Article L622-17 du Code de commerce
Definition et application par la jurisprudence
Texte de loi
Article L622-17
I.-Les créances nées régulièrement après le jugement d’ouverture pour les besoins du déroulement de la procédure ou de la période d’observation, ou en contrepartie d’une prestation fournie au débiteur pendant cette période, sont payées à leur échéance. II.-Lorsqu’elles ne sont pas payées à l’échéance, ces créances sont payées par privilège avant toutes les autres créances, assorties ou non de privilèges ou sûretés, à l’exception de celles garanties par le privilège établi aux articles L. 3253-2 , L. 3253-4 et L. 7313-8 du code du travail, des frais de justice nés régulièrement après le jugement d’ouverture pour les besoins du déroulement de la procédure et de celles garanties par le privilège établi par l’article L. 611-11 du présent code. III.-Leur paiement se fait dans l’ordre suivant : 1° Les créances de salaires dont le montant n’a pas été avancé en application des articles L. 3253-6 , L. 3253-8 à L. 3253-12 du code du travail ; 2° Les créances résultant d’un nouvel apport de trésorerie consenti en vue d’assurer la poursuite de l’activité pour la durée de la procédure ; 3° Les créances résultant de l’exécution des contrats poursuivis conformément aux dispositions de l’article L. 622-13 et dont le cocontractant accepte de recevoir un paiement différé ; 4° Les autres créances, selon leur rang. Les apports de trésorerie mentionnés au 2° et les délais de paiement mentionnés au 3° sont autorisés par le juge-commissaire dans la limite nécessaire à la poursuite de l’activité pendant la période d’observation et font l’objet d’une publicité. En cas de résiliation d’un contrat régulièrement poursuivi, les indemnités et pénalités sont exclues du bénéfice du présent article.

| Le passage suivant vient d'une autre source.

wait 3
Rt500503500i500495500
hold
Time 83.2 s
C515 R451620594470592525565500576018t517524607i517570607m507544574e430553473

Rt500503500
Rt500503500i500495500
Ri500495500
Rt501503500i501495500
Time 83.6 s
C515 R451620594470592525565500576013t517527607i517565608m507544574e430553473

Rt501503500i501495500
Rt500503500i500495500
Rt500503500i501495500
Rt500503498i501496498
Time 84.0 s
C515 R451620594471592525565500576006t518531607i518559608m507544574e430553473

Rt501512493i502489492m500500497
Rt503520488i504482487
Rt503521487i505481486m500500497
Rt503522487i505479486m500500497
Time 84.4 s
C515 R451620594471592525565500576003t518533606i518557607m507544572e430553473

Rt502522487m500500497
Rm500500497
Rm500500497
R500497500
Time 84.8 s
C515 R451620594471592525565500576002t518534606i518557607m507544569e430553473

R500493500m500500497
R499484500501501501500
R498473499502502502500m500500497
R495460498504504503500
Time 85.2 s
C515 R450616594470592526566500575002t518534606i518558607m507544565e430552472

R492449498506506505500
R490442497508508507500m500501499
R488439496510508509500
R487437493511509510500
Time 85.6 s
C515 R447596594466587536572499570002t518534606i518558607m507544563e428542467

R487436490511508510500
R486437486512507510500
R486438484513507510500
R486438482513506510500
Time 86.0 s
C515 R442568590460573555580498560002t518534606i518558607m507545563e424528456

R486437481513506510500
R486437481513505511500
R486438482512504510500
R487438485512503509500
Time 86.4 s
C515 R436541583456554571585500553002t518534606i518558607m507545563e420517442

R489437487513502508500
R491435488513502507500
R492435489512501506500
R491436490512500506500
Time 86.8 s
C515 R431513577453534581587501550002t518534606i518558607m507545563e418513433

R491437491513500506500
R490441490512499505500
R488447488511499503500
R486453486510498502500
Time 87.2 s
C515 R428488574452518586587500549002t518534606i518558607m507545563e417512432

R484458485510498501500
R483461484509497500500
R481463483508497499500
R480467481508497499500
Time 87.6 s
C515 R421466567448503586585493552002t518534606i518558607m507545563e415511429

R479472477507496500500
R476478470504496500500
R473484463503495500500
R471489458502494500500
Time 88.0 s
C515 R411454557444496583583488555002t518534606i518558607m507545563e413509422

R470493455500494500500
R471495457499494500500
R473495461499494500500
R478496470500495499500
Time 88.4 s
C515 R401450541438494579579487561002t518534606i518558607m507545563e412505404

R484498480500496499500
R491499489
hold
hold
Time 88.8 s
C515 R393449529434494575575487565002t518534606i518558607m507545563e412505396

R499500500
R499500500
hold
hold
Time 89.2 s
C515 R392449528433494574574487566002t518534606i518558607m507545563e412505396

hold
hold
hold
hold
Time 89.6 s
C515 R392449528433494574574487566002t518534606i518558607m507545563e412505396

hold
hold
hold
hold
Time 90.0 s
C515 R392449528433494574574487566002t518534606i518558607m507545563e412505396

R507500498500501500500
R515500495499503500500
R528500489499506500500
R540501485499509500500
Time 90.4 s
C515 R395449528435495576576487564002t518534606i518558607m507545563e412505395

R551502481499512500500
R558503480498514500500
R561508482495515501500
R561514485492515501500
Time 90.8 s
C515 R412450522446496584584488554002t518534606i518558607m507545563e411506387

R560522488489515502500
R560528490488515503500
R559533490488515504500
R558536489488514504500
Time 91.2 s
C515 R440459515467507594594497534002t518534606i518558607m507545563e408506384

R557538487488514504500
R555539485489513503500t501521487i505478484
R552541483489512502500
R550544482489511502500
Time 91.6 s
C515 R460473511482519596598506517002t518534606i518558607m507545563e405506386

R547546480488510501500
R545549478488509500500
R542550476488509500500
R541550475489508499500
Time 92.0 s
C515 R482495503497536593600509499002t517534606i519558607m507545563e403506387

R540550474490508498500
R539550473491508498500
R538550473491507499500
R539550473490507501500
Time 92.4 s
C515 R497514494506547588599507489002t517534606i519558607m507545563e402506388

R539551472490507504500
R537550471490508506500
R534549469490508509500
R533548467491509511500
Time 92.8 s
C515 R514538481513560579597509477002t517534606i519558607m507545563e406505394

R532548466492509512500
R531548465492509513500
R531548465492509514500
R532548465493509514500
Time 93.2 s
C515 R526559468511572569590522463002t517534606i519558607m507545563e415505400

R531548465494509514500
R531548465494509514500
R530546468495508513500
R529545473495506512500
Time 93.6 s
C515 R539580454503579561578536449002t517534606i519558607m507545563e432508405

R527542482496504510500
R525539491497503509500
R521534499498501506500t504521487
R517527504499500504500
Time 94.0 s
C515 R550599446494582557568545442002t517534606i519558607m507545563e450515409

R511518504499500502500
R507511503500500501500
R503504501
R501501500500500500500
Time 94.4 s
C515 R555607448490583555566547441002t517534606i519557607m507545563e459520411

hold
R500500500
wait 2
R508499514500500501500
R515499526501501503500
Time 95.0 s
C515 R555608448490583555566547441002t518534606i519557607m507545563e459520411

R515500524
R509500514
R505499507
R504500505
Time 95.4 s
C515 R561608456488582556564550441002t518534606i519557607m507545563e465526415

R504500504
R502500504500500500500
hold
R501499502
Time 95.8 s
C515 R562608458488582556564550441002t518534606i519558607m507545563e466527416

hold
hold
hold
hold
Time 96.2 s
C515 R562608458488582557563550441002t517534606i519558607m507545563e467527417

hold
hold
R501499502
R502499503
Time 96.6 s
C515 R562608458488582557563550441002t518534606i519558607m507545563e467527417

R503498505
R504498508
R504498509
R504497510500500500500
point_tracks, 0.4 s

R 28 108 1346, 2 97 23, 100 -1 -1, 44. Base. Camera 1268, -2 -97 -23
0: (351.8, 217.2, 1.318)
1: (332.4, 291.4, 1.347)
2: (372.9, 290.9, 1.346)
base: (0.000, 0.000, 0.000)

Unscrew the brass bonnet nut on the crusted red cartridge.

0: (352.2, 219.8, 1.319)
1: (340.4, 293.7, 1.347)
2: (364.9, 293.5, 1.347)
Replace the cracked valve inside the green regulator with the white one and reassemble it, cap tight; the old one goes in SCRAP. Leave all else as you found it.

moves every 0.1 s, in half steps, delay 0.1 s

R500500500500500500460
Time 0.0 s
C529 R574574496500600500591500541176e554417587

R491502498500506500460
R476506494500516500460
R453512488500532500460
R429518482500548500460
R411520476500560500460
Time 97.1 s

IV.-Les créances impayées perdent le privilège que leur confère le II du présent article si elles n’ont pas été portées à la connaissance de l’administrateur et, à défaut, du mandataire judiciaire ou, lorsque ces organes ont cessé leurs fonctions, du commissaire à l’exécution du plan ou du liquidateur, dans le délai d’un an à compter de la fin de la période d’observation. Lorsque cette information porte sur une créance déclarée pour le compte du créancier en application de l’article L. 622-24 , elle rend caduque cette déclaration si le juge n’a pas statué sur l’admission de la créance.
Source : Legifrance (DILA) – Licence Ouverte 2.0
Application par la jurisprudence
Nota bene — Application de l’article L. 622-17 C. com.
Les juges exigent que la créance soit née régulièrement après l’ouverture et soit « utile » à la procédure ou en contrepartie d’une prestation fournie pendant la période d’observation; à défaut, elle bascule hors du régime favorable. Lorsqu’elle répond à ces critères, elle est payée à l’échéance, puis à défaut par privilège, avec perte du privilège si elle n’a pas été portée aux organes de la procédure dans l’année suivant la fin de l’observation. A l’inverse, les créances nées après l’adoption d’un plan ne bénéficient pas du privilège L. 622-17, tandis que certaines charges nées durant l’observation (ex. CFE) sont qualifiées de « méritantes » et payées à l’échéance. Des décisions récentes illustrent ce tri entre créances réellement postérieures et utiles et celles traitées comme antérieures ou connexes, avec les conséquences de recevabilité et de paiement qui en découlent.